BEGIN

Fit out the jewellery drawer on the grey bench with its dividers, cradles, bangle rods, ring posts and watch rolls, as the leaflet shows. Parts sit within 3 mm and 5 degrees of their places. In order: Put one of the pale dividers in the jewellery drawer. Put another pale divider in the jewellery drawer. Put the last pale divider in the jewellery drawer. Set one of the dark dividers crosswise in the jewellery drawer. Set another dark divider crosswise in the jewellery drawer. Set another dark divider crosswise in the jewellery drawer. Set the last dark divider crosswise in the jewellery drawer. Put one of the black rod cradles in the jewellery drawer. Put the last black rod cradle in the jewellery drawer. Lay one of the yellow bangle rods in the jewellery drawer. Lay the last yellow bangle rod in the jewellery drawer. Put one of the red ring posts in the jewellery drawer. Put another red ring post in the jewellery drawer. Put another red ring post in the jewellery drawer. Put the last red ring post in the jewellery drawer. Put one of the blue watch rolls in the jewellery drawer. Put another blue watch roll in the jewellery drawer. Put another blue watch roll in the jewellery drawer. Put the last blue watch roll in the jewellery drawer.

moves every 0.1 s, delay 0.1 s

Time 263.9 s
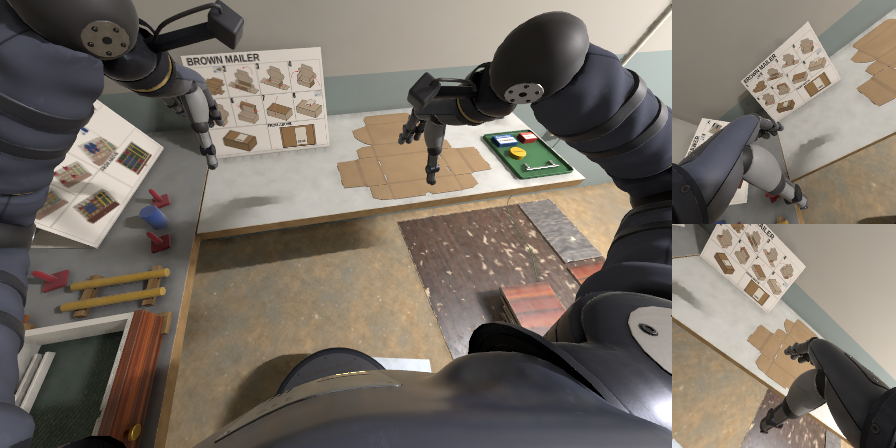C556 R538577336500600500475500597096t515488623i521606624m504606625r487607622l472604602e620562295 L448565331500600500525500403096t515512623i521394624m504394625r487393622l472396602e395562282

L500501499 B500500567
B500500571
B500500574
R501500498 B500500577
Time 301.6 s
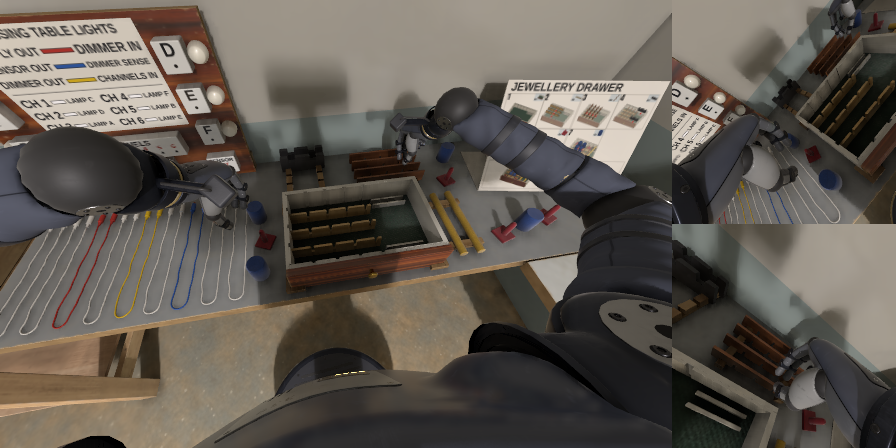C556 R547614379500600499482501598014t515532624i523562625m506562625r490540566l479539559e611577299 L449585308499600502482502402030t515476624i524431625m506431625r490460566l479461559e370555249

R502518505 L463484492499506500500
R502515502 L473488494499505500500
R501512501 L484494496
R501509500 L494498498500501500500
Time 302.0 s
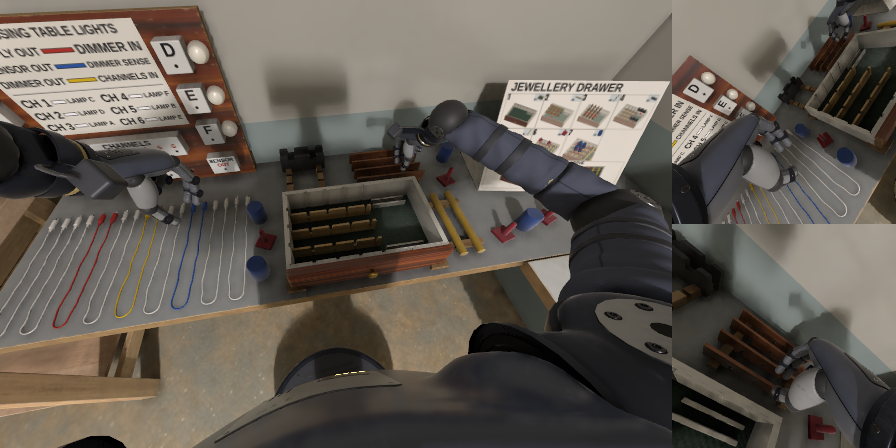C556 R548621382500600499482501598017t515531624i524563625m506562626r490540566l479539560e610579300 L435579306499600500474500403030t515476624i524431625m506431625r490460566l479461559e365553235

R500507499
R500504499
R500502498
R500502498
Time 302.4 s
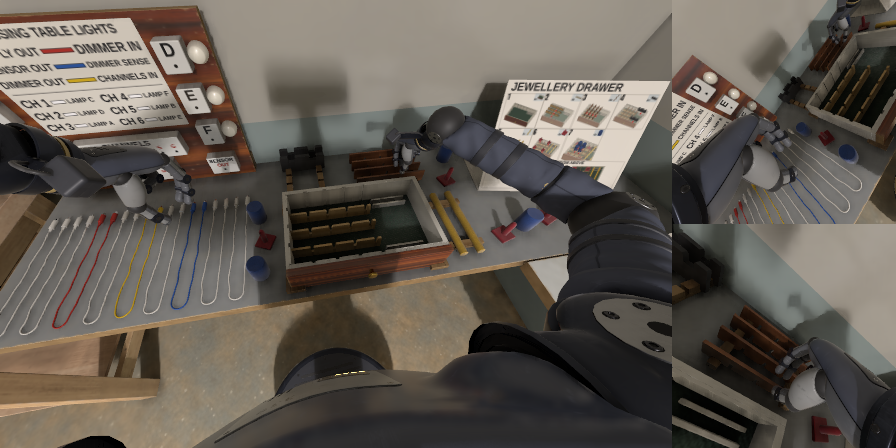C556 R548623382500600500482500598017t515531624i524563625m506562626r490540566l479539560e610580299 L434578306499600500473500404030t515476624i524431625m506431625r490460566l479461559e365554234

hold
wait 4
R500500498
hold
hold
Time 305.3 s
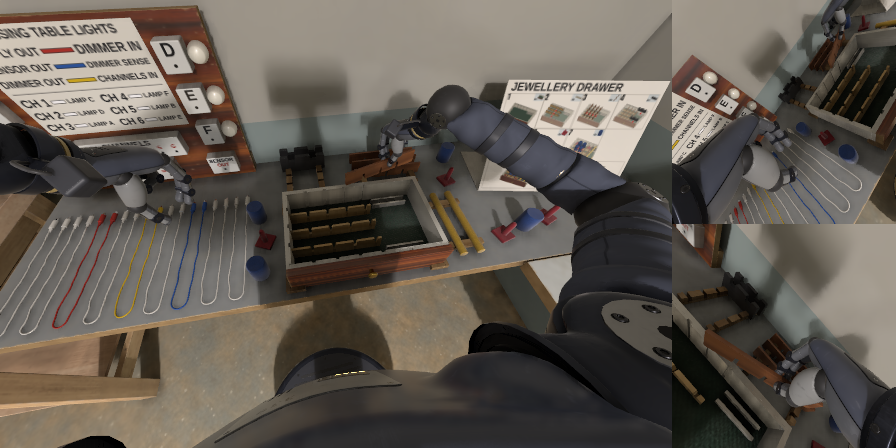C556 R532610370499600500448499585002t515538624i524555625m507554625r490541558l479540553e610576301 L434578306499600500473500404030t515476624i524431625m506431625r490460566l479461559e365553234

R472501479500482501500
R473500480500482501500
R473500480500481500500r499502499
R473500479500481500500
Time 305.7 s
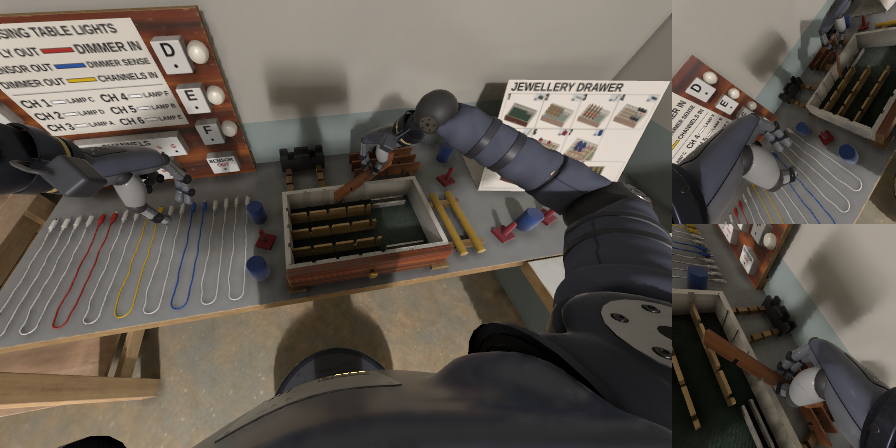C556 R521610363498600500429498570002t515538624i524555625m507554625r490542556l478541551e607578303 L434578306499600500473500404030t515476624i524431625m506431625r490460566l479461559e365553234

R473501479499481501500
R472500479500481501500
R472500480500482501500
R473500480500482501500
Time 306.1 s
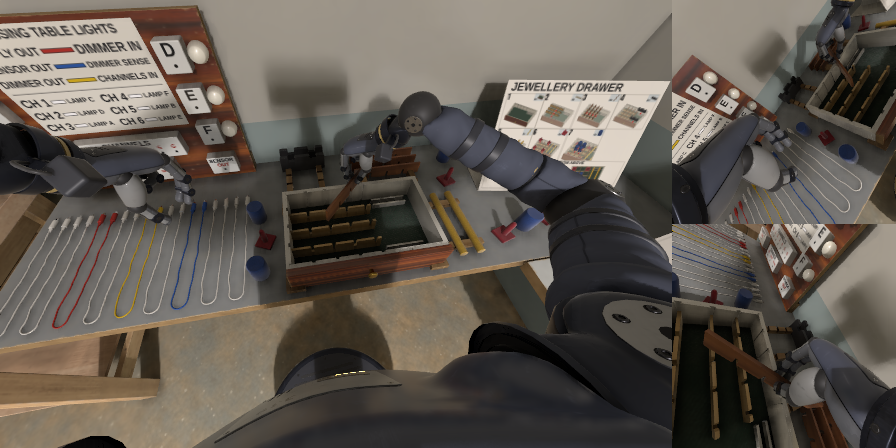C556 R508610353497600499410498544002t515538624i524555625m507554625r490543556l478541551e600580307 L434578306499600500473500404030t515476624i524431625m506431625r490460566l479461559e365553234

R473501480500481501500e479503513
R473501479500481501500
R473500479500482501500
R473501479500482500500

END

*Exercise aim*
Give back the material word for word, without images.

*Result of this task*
Fit out the jewellery drawer on the grey bench with its dividers, cradles, bangle rods, ring posts and watch rolls, as the leaflet shows. Parts sit within 3 mm and 5 degrees of their places. In order: Put one of the pale dividers in the jewellery drawer. Put another pale divider in the jewellery drawer. Put the last pale divider in the jewellery drawer. Set one of the dark dividers crosswise in the jewellery drawer. Set another dark divider crosswise in the jewellery drawer. Set another dark divider crosswise in the jewellery drawer. Set the last dark divider crosswise in the jewellery drawer. Put one of the black rod cradles in the jewellery drawer. Put the last black rod cradle in the jewellery drawer. Lay one of the yellow bangle rods in the jewellery drawer. Lay the last yellow bangle rod in the jewellery drawer. Put one of the red ring posts in the jewellery drawer. Put another red ring post in the jewellery drawer. Put another red ring post in the jewellery drawer. Put the last red ring post in the jewellery drawer. Put one of the blue watch rolls in the jewellery drawer. Put another blue watch roll in the jewellery drawer. Put another blue watch roll in the jewellery drawer. Put the last blue watch roll in the jewellery drawer.

moves every 0.1 s, delay 0.1 s

Time 263.9 s
C556 R538577336500600500475500597096t515488623i521606624m504606625r487607622l472604602e620562295 L448565331500600500525500403096t515512623i521394624m504394625r487393622l472396602e395562282

L500501499 B500500567
B500500571
B500500574
R501500498 B500500577
Time 301.6 s
C556 R547614379500600499482501598014t515532624i523562625m506562625r490540566l479539559e611577299 L449585308499600502482502402030t515476624i524431625m506431625r490460566l479461559e370555249

R502518505 L463484492499506500500
R502515502 L473488494499505500500
R501512501 L484494496
R501509500 L494498498500501500500
Time 302.0 s
C556 R548621382500600499482501598017t515531624i524563625m506562626r490540566l479539560e610579300 L435579306499600500474500403030t515476624i524431625m506431625r490460566l479461559e365553235

R500507499
R500504499
R500502498
R500502498
Time 302.4 s
C556 R548623382500600500482500598017t515531624i524563625m506562626r490540566l479539560e610580299 L434578306499600500473500404030t515476624i524431625m506431625r490460566l479461559e365554234

hold
wait 4
R500500498
hold
hold
Time 305.3 s
C556 R532610370499600500448499585002t515538624i524555625m507554625r490541558l479540553e610576301 L434578306499600500473500404030t515476624i524431625m506431625r490460566l479461559e365553234

R472501479500482501500
R473500480500482501500
R473500480500481500500r499502499
R473500479500481500500
Time 305.7 s
C556 R521610363498600500429498570002t515538624i524555625m507554625r490542556l478541551e607578303 L434578306499600500473500404030t515476624i524431625m506431625r490460566l479461559e365553234

R473501479499481501500
R472500479500481501500
R472500480500482501500
R473500480500482501500
Time 306.1 s
C556 R508610353497600499410498544002t515538624i524555625m507554625r490543556l478541551e600580307 L434578306499600500473500404030t515476624i524431625m506431625r490460566l479461559e365553234

R473501480500481501500e479503513
R473501479500481501500
R473500479500482501500
R473501479500482500500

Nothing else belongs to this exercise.